Flow cytometry, microsatellites and niche models reveal the origins and geographical structure of Alnus glutinosa populations in Europe.

BACKGROUND AND AIMS: Polyploidy in plants has been studied extensively. In many groups, two or more cytotypes represent separate biological entities with distinct distributions, histories and ecology. This study examines the distribution and origins of cytotypes of Alnus glutinosa in Europe, North Africa and western Asia. METHODS: A combined approach was used involving flow cytometry and microsatellite analysis of 12 loci in 2200 plants from 209 populations combined with species distribution modelling using MIROC and CCSM climatic models, in order to analyse (1) ploidy and genetic variation, (2) the origin of tetraploid A. glutinosa, considering A. incana as a putative parent, and (3) past distributions of the species. KEY RESULTS: The occurrence of tetraploid populations of A. glutinosa in Europe is determined for the first time. The distribution of tetraploids is far from random, forming two geographically well-delimited clusters located in the Iberian Peninsula and the Dinaric Alps. Based on microsatellite analysis, both tetraploid clusters are probably of autopolyploid origin, with no indication that A. incana was involved in their evolutionary history. A projection of the MIROC distribution model into the Last Glacial Maximum (LGM) showed that (1) populations occurring in the Iberian Peninsula and North Africa were probably interconnected during the LGM and (2) populations occurring in the Dinaric Alps did not exist throughout the last glacial periods, having retreated southwards into lowland areas of the Balkan Peninsula. CONCLUSIONS: Newly discovered tetraploid populations are situated in the putative main glacial refugia, and neither of them was likely to have been involved in the colonization of central and northern Europe after glacial withdrawal. This could mean that neither the Iberian Peninsula nor the western part of the Balkan Peninsula served as effective refugial areas for northward post-glacial expansion of A. glutinosa.

High genetic diversity and distinctiveness of rear-edge climate relicts maintained by ancient tetraploidisation for Alnus glutinosa.
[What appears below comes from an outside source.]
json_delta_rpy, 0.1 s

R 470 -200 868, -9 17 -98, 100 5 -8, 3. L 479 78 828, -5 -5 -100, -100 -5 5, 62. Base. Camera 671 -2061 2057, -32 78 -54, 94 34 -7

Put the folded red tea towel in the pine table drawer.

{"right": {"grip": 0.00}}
Populations located at the rear-edge of a species' distribution may have disproportionate ecological and evolutionary importance for biodiversity conservation in a changing global environment. Yet genetic studies of such populations remain rare. This study investigates the evolutionary history of North-African low latitude marginal populations of Alnus glutinosa Gaertn., a European tree species that plays a significant ecological role as a keystone of riparian ecosystems. We genotyped 551 adults from 19 populations located across North Africa at 12 microsatellite loci and applied a coalescent-based simulation approach to reconstruct the demographic and evolutionary history of these populations. Surprisingly, Moroccan trees were tetraploids demonstrating a strong distinctiveness of these populations within a species otherwise known as diploid. Best-fitting models of demographic reconstruction revealed the relict nature of Moroccan populations that were found to have withstood past climate change events and to be much older than Algerian and Tunisian populations. This study highlights the complex demographic history that can be encountered in rear-edge distribution margins that here consist of both old stable climate relict and more recent populations, distinctively diverse genetically both quantitatively and qualitatively. We emphasize the high evolutionary and conservation value of marginal rear-edge populations of a keystone riparian species in the context of on-going climate change in the Mediterranean region.

De novo discovery and multiplexed amplification of microsatellite markers for black alder (Alnus glutinosa) and related species using SSR-enriched shotgun pyrosequencing.

Recent developments in sequencing technologies and bioinformatics analyses provide an unprecedented opportunity for cost and time effective high quality microsatellite marker discovery in nonmodel organisms for which no genomic information is available. Here, we use shotgun pyrosequencing of a microsatellite-enriched library to develop, for the first time, microsatellite markers for Alnus glutinosa, a keystone tree species of European riparian woodland communities. From a total of 17 855 short sequences, we identified 590 perfect microsatellites from which 392 had designed primers. A subset of 48 loci were tested for amplification, 12 of which were polymorphic in A. glutinosa. These 12 loci were successfully coamplified in a single multiplex polymerase chain reaction experiment and validated for population genetics applications. In addition, 10 and 8 of these microsatellites were found to be transferable to the related A. incana and A. cordata species. The developed multiplex of 12 microsatellite markers therefore provides new opportunities for experimental evolutionary and forest genetics research in Alnus.